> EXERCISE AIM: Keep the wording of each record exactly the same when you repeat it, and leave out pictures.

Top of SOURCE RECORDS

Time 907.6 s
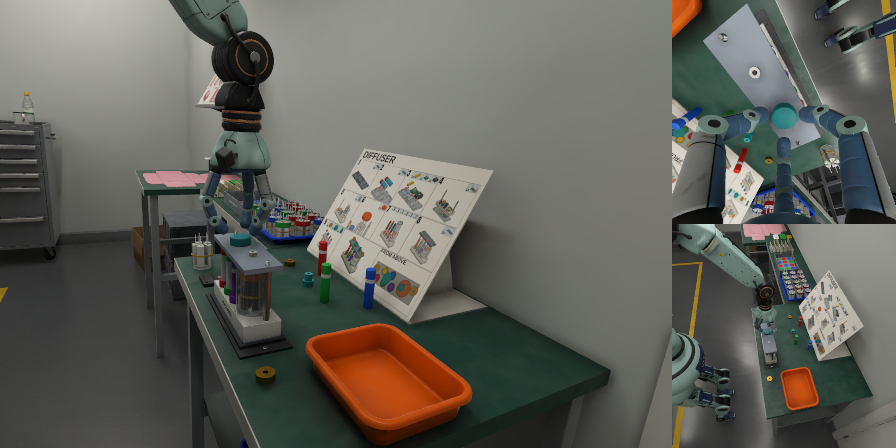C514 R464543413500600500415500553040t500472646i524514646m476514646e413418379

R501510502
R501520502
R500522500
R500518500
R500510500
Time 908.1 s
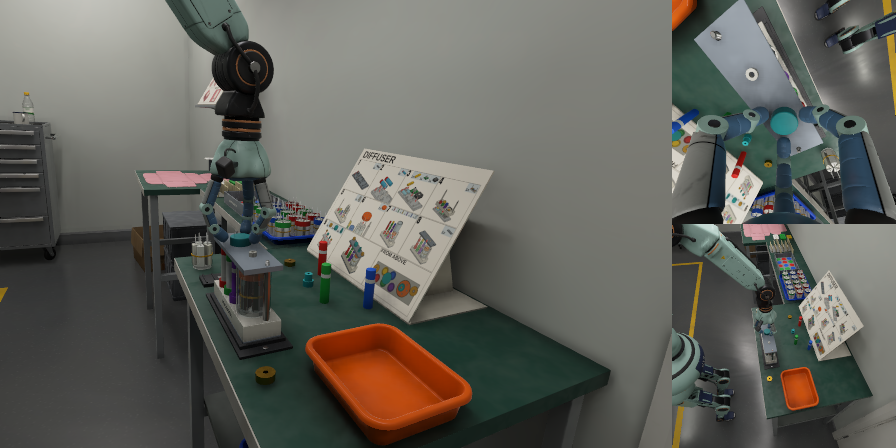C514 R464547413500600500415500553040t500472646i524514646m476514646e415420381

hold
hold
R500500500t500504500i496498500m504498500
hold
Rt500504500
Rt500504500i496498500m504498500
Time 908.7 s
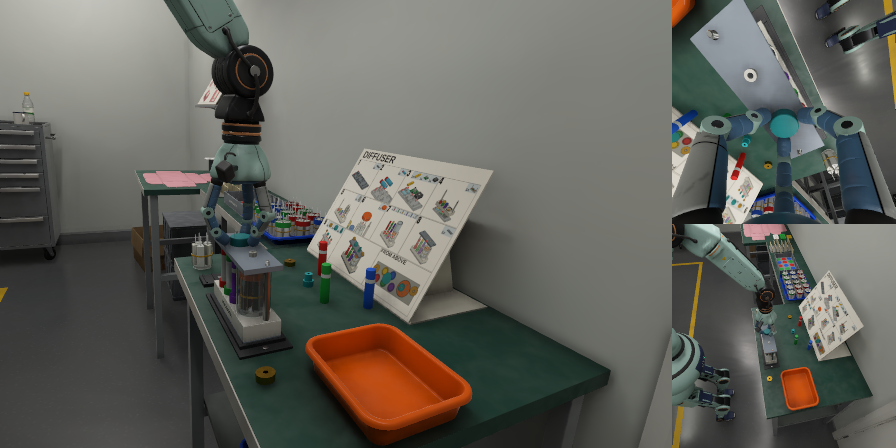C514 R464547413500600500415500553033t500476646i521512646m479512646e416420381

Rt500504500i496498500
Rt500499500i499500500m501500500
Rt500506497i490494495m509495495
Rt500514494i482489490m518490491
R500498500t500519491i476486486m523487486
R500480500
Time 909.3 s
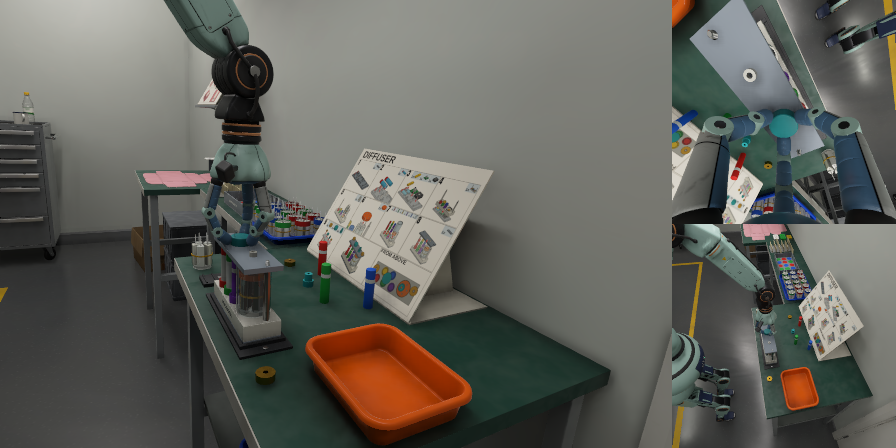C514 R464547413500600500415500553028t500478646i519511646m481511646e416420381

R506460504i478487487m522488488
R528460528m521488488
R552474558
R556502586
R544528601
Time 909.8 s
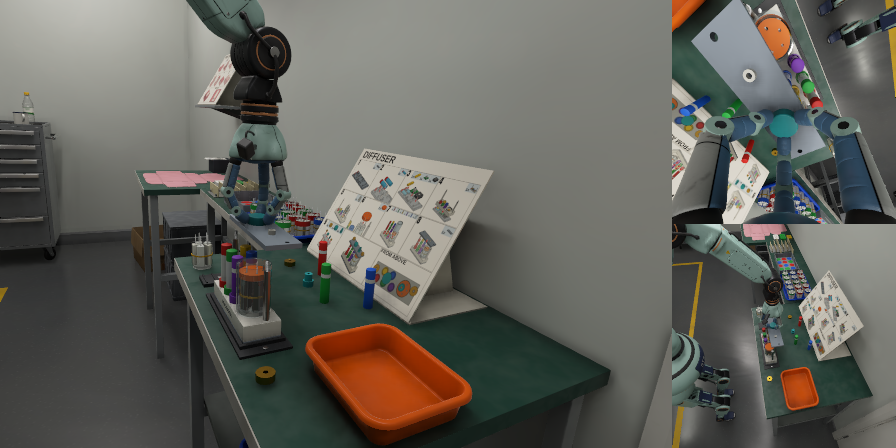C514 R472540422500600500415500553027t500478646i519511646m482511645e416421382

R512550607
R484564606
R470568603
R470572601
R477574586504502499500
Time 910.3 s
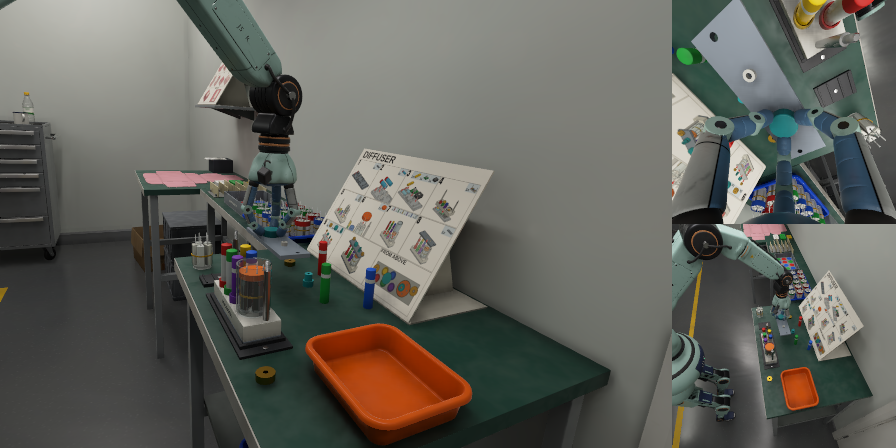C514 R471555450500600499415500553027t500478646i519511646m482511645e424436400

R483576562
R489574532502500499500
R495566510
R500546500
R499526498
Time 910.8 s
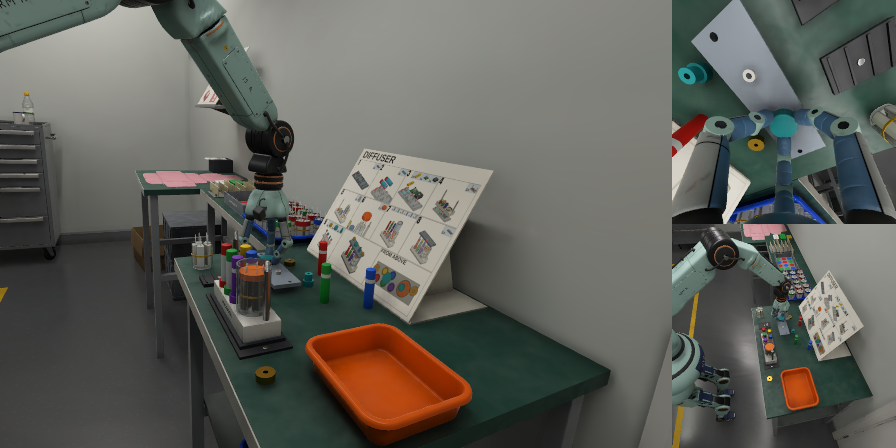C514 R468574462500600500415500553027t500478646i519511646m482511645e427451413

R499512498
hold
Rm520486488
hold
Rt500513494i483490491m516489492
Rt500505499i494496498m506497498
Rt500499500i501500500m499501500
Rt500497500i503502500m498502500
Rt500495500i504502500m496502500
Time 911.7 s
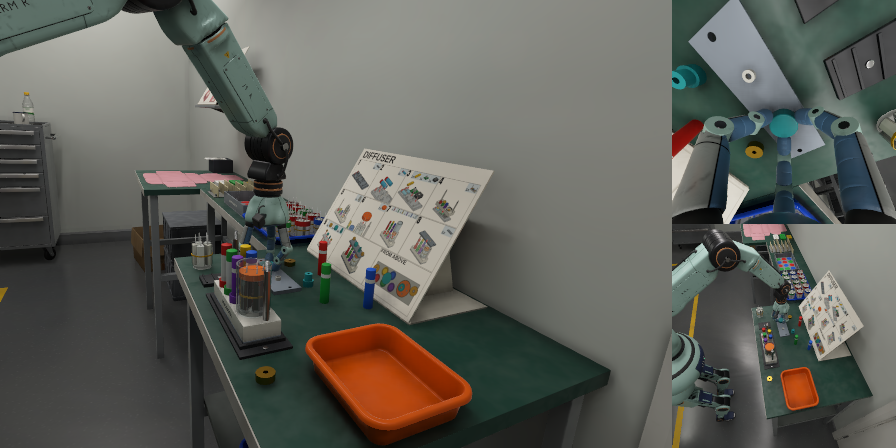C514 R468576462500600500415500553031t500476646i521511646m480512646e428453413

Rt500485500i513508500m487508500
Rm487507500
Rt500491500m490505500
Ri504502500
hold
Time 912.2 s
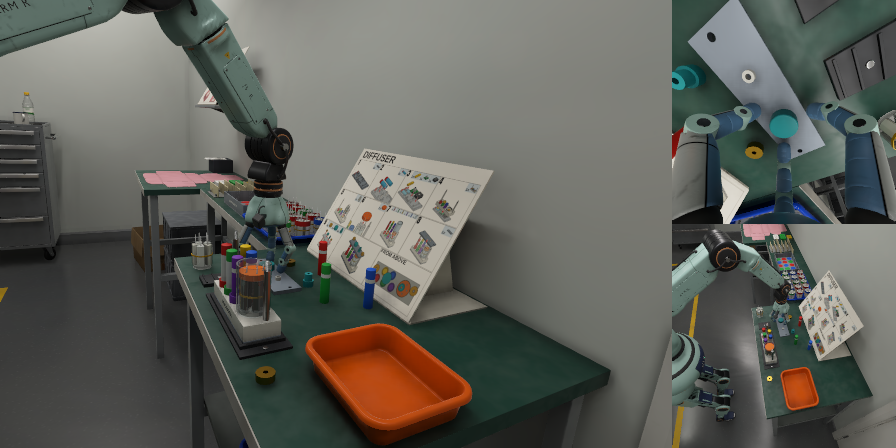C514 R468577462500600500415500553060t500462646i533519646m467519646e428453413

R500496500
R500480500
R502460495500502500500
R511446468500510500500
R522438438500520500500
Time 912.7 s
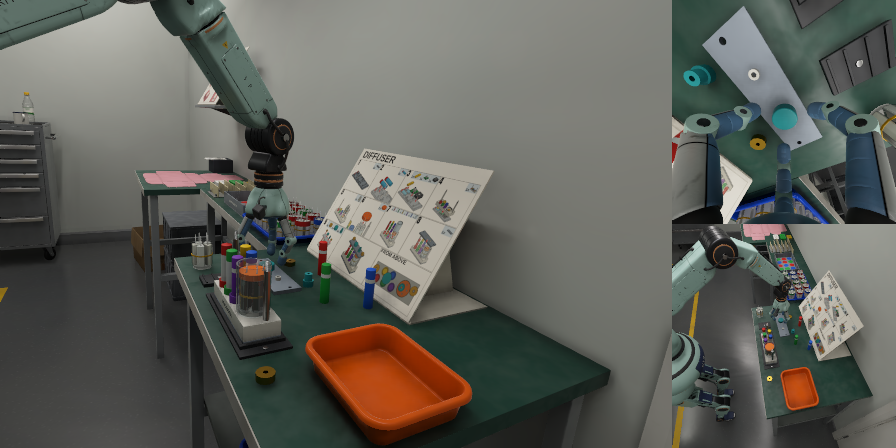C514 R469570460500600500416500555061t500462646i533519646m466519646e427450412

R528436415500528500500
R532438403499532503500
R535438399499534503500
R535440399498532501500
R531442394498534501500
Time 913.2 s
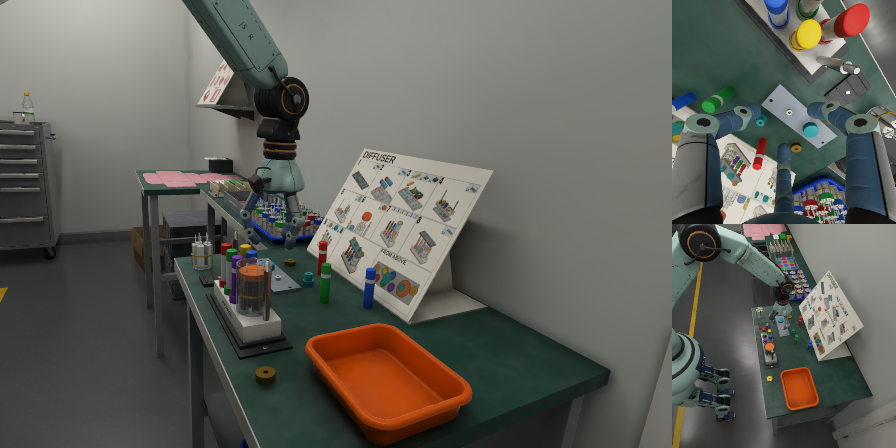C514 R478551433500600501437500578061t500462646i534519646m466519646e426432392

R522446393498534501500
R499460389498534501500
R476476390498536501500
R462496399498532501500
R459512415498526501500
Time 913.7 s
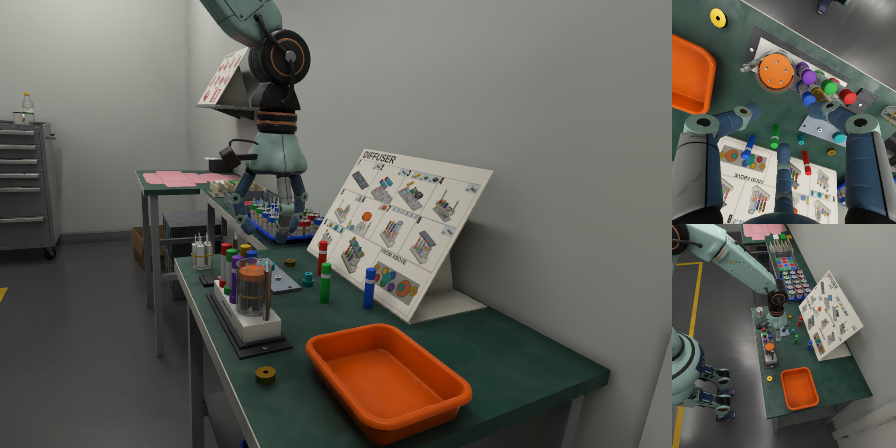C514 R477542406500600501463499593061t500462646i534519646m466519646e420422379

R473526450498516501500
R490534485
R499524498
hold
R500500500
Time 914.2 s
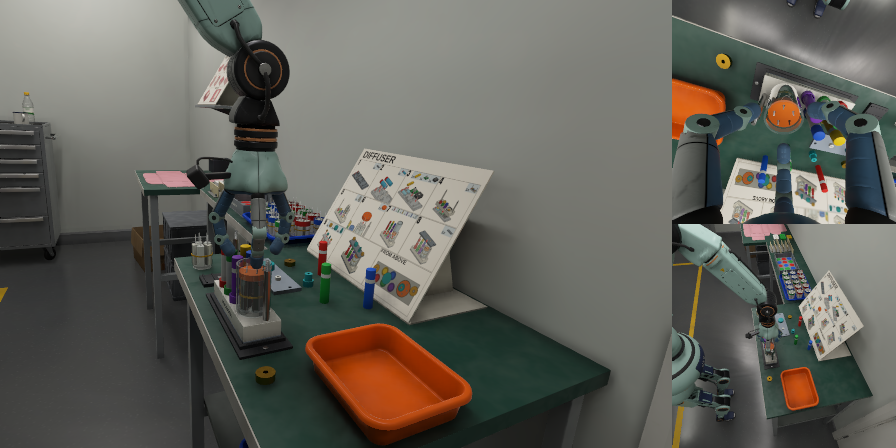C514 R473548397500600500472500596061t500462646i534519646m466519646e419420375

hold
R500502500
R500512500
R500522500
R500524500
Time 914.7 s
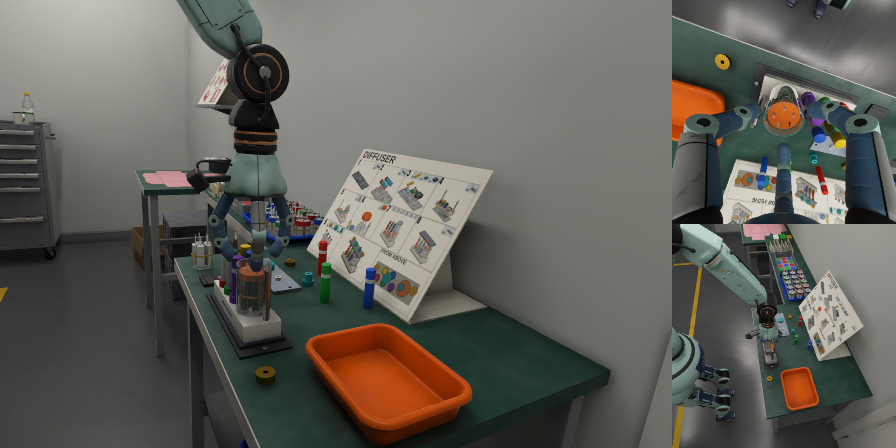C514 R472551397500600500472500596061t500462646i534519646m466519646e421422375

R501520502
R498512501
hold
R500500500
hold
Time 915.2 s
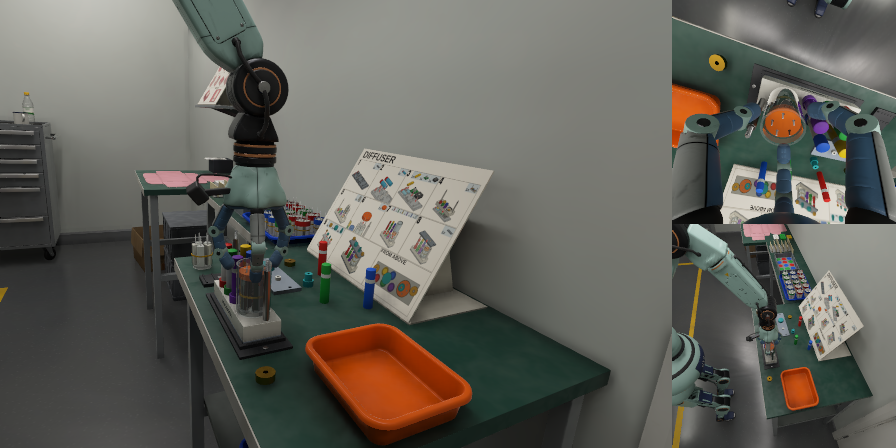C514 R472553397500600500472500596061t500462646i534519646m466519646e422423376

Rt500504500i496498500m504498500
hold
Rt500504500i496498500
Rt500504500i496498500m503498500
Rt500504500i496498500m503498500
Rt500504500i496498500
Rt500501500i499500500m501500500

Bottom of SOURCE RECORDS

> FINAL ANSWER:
Time 907.6 s
C514 R464543413500600500415500553040t500472646i524514646m476514646e413418379

R501510502
R501520502
R500522500
R500518500
R500510500
Time 908.1 s
C514 R464547413500600500415500553040t500472646i524514646m476514646e415420381

hold
hold
R500500500t500504500i496498500m504498500
hold
Rt500504500
Rt500504500i496498500m504498500
Time 908.7 s
C514 R464547413500600500415500553033t500476646i521512646m479512646e416420381

Rt500504500i496498500
Rt500499500i499500500m501500500
Rt500506497i490494495m509495495
Rt500514494i482489490m518490491
R500498500t500519491i476486486m523487486
R500480500
Time 909.3 s
C514 R464547413500600500415500553028t500478646i519511646m481511646e416420381

R506460504i478487487m522488488
R528460528m521488488
R552474558
R556502586
R544528601
Time 909.8 s
C514 R472540422500600500415500553027t500478646i519511646m482511645e416421382

R512550607
R484564606
R470568603
R470572601
R477574586504502499500
Time 910.3 s
C514 R471555450500600499415500553027t500478646i519511646m482511645e424436400

R483576562
R489574532502500499500
R495566510
R500546500
R499526498
Time 910.8 s
C514 R468574462500600500415500553027t500478646i519511646m482511645e427451413

R499512498
hold
Rm520486488
hold
Rt500513494i483490491m516489492
Rt500505499i494496498m506497498
Rt500499500i501500500m499501500
Rt500497500i503502500m498502500
Rt500495500i504502500m496502500
Time 911.7 s
C514 R468576462500600500415500553031t500476646i521511646m480512646e428453413

Rt500485500i513508500m487508500
Rm487507500
Rt500491500m490505500
Ri504502500
hold
Time 912.2 s
C514 R468577462500600500415500553060t500462646i533519646m467519646e428453413

R500496500
R500480500
R502460495500502500500
R511446468500510500500
R522438438500520500500
Time 912.7 s
C514 R469570460500600500416500555061t500462646i533519646m466519646e427450412

R528436415500528500500
R532438403499532503500
R535438399499534503500
R535440399498532501500
R531442394498534501500
Time 913.2 s
C514 R478551433500600501437500578061t500462646i534519646m466519646e426432392

R522446393498534501500
R499460389498534501500
R476476390498536501500
R462496399498532501500
R459512415498526501500
Time 913.7 s
C514 R477542406500600501463499593061t500462646i534519646m466519646e420422379

R473526450498516501500
R490534485
R499524498
hold
R500500500
Time 914.2 s
C514 R473548397500600500472500596061t500462646i534519646m466519646e419420375

hold
R500502500
R500512500
R500522500
R500524500
Time 914.7 s
C514 R472551397500600500472500596061t500462646i534519646m466519646e421422375

R501520502
R498512501
hold
R500500500
hold
Time 915.2 s
C514 R472553397500600500472500596061t500462646i534519646m466519646e422423376

Rt500504500i496498500m504498500
hold
Rt500504500i496498500
Rt500504500i496498500m503498500
Rt500504500i496498500m503498500
Rt500504500i496498500
Rt500501500i499500500m501500500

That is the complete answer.